Referring to FIG. 4G, the chip regions 11 of the semiconductor substrate 10 are separated from each other.
In an embodiment, the separation of the chip regions 11 includes a process of grinding the back surface of the semiconductor substrate 10 to expose a bottom surface of the interconnection pattern 120. For instance, the grinding process is performed until the semiconductor substrate 10 has a thickness of about 30 μm to about 100 μm. In an embodiment, during the grinding process, the chip regions 11 of the semiconductor substrate 10 are separated into a plurality of the semiconductor chips 100. According to an embodiment, each of the semiconductor chips 100 includes the interconnection patterns 120 connected to the chip pads 110. In an embodiment, before performing the grinding process, a dummy substrate (not shown) is attached on the front surface of the semiconductor substrate 10 to support the semiconductor chips 10 that are to be separated from each other. The dummy substrate is removed after the grinding process.
In an embodiment, the separation of the chip regions 11 is performed so that the semiconductor substrate 10 is cut between a pair of adjacent interconnection patterns 120. For instance, a sawing process is performed along the scribe line region 12 of the semiconductor substrate 10 to separate the chip regions 11 from each other. In an embodiment, the sawing process is performed using a sawing wheel or a laser.
FIGS. 5A through 5C are sectional views provided to describe a method of manufacturing a semiconductor chip package according to an embodiment of the inventive concept. For example, FIGS. 5A through 5C are sectional views taken along line I-I′ of FIG. 3.
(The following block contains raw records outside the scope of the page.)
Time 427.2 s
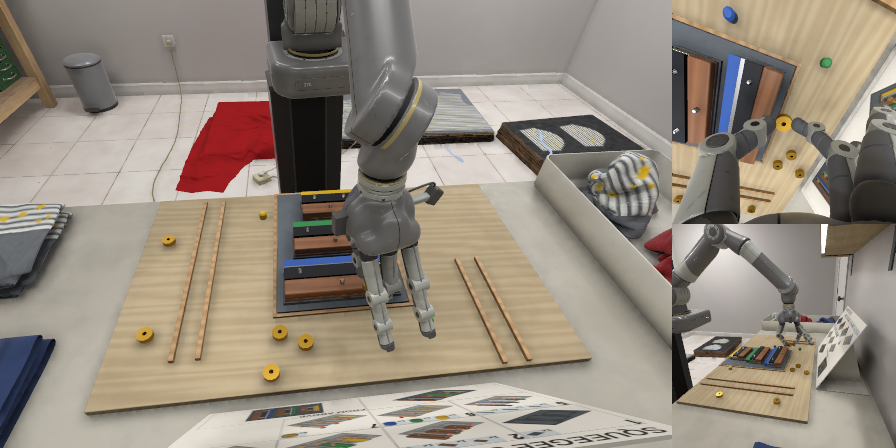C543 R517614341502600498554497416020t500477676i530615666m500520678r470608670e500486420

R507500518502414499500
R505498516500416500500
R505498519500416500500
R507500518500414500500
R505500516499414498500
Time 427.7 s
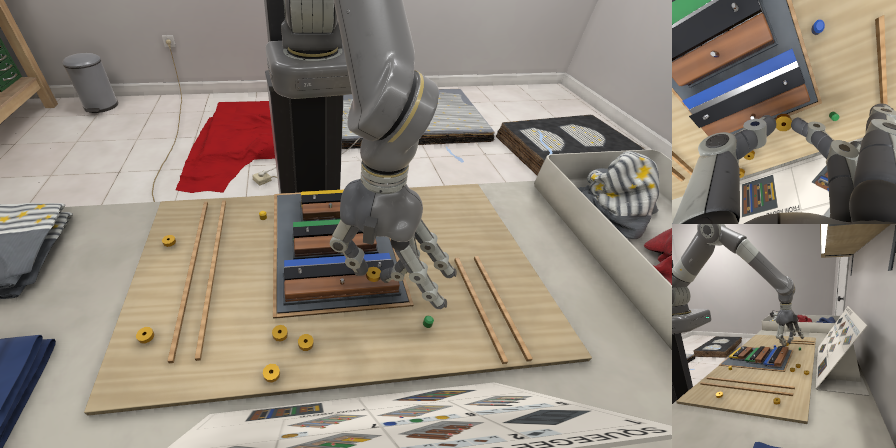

Referring to FIGS. 4E and 5A, after the formation of the interconnection patterns 120 on the chip pads 110 and the trench 20, the back surface of the semiconductor substrate 10 is polished so that the chip regions 11 of the semiconductor substrate 10 are separated from each other. In an embodiment, before performing the polishing process, a dummy substrate (not shown) is attached on the front surface of the semiconductor substrate 10 to support the semiconductor chips 10 that are to be separated from each other. The dummy substrate is removed after the polishing process.
Referring to FIG. 5B, an adhesion layer 135 is formed on the back surfaces of the separated semiconductor chips 100. The adhesion layer 135 includes an insulating adhesive material, such as an epoxy resin or a silicone resin. In an embodiment, the adhesion layer 135 includes an adhesion tape attached on the back surfaces of the semiconductor chips 100.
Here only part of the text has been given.